When I take the static assignment out of the PIX for my Exchange server, I am no longer able to send mail to AOL.com. I do not have any blocks or any URL filtering. As soon as I assign the Exchange server an address that is NOT in the static list, I am able resend the mail to AOL.com. This is not the only domain, but is the most common one that is causing the most issue.
Next to opening all ports for that (inside,outside) address, I am kinda left scratching my head. Any suggestions?
Your SMTP server may be listed as a mail relay and be blacklisted by certain sites that subscribe to lists like relays.osirusoft.com. Go here (http://relays.osirusoft.com/cgi-bin/rbcheck.cgi), type in your server's IP address or domain name and see if you're blacklisted. If you are, then you need to fix your SMTP server first to stop it being a relay agent, then email firstname.lastname@example.org to have your server retested. If AOL subscribes to these lists, the only way to get off them is to fix up your server.
You should be able to tell if being blacklisted is the cause of the problem by checking the logs on your SMTP server, you'll have replies similar to the following:
A mail message was not sent due to a protocol error.
550 5.7.1 Mail from x.x.x.x refused by blackhole site relays.osirusoft.com
The message that caused this notification was:
I have checked domain name and server IP and we are not listed on any of the lists. I did however notice that my original post is off a bit. If the IP address of the mail server is in the PIX I can not send mail. Once I reassign the mail server and IP address that is not static in the PIX, I can manually resend mail and it will send the mail.
Thanks, and sorry for the mistake in the original post.
Still not sure what you mean by "Once I reassign the mail server and IP address that is not static in the PIX", reassign to what?
Are you aying that if the mail server has a valid global IP address and sits outside the PIX then everthing works fine. But if you then put the mail server inside the PIX and put the same global IP address in the PIX as a static, it no longer works?
If that's true, then you need to clear the ARP table on the router sitting outside the PIX, since it will still have an ARP entry for the global IP address pointing to the MAC address of the mail server, not the MAC address of the PIX.
I have a static address in the PIX (inside, outside) for the mail server. Using the static IP in the PIX the mail server cannot send mail to certain mail servers in certain domains, AOL being one.

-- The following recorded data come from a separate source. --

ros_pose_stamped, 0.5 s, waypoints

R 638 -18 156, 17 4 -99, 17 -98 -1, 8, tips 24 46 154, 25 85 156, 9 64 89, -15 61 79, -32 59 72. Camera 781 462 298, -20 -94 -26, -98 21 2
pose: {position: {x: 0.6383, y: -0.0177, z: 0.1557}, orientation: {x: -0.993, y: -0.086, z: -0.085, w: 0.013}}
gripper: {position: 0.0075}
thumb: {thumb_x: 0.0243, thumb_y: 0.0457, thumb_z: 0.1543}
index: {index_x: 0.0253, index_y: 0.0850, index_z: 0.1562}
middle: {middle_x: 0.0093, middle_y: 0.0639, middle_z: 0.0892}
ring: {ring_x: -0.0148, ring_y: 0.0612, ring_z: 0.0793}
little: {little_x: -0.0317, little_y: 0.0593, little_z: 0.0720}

When I give the mail server a different internal IP address, it then uses one of the public IP's I have set up in the global pool (this is a state school which has been given approxim 500 ips), I can then force a resend or retry on the mail server to send mail to the "problem" mail servers an it works. Maybe a better way to say this is that using the global pool public iP's I have no problem with the mail server. As soon as I put the static statement back in the PIX for the mail server, I start having problems. I have a TAC case on it, but they are stumped right now (D548392). I will try your suggestion and see if it resolves the problem.
I have a similar setup (I think) as you.
The setup for me was relativly simple. I dedicated one IP from the range given by my ISP to the mx record of my domain (i.e mail.companyname.com). Then I created an access-list from the outside interface to the inside interface on port 25, and created a static translation rule for that public IP to the private one.

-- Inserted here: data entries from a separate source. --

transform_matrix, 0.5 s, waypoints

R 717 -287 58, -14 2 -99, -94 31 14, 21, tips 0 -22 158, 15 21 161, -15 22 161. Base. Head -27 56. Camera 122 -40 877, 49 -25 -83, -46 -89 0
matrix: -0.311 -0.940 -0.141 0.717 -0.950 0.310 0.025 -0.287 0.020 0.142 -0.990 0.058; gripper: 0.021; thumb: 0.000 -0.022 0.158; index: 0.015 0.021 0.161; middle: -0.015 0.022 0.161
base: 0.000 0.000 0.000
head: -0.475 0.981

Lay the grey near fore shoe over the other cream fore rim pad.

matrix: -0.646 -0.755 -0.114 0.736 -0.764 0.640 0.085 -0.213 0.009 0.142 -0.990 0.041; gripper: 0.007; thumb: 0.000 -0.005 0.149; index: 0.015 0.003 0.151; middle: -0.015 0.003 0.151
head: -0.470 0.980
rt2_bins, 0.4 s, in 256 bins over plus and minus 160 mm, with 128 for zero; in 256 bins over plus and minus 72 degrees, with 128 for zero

I have URL filtering on, but that doesn't affect port 25 so it is not a problem.
The only way that I can see that your Exchange server is not sending to AOL or others is that it thinks that the address for AOL is on an interface other than the Outside. This could happen if you have public IPs configured on your internal interfaces that match the real ones and your mask is too small (8/16 bit).
Otherwise, I would think that your Exchange is resolving the address for AOL to a dud IP.
I have other thoughts about you problem, but would like to see what your other symptoms are.
I have gone so far as to open all TCP ports on that ip address just to do this simple test:
telnet spencer.uscourts.gov 25 which is another domain I can't seem to get to. Its not just the static (outside,inside) address for the mail server, its EVERY static (outside, inside) IP address for any server or admin PC that cannot perform this simple query to the troubled domain. As soon as I give the mail server a different internal IP address and thus allowing it to grab an external IP from the global pool, it works with no problem...sending mail, testing the telnet over port 25, etc. I am just not sure what else to do at this point. I have opened a TAC case but as it stands now, they don't even know what the problem is. They have looked at my config and syslog files but they don't see anything outstanding from either data. Maybe it is as simple as the ARP cache on the router is causing problems...hmm
thanks for your comments,
I have sent syslogs and configs in. If you would like direct access, I do have permission to allow support personnel into the PIX. Email me if you so wish to do so, email@example.com
Thanks for all your help so far,
Sorry for the delay in responding (long-weekend in Australia this weekend). Looking at the case notes it looks like you discovered you are on some email deny lists and since changing your email servers address you're OK now. Just wanted to verify?
We were not showing up on any of the lists but I did discover that a couple savvy mail admins at AOL and US Courts were blocking the entire range of public static IP's that I had. I "dropped" down to a lower block and it worked like a champ. I also have made sure that the Exchange server is not performing any relaying. This should keep us off any kind of "list".
Thanks for your help and time in this problem, I really appreciate it.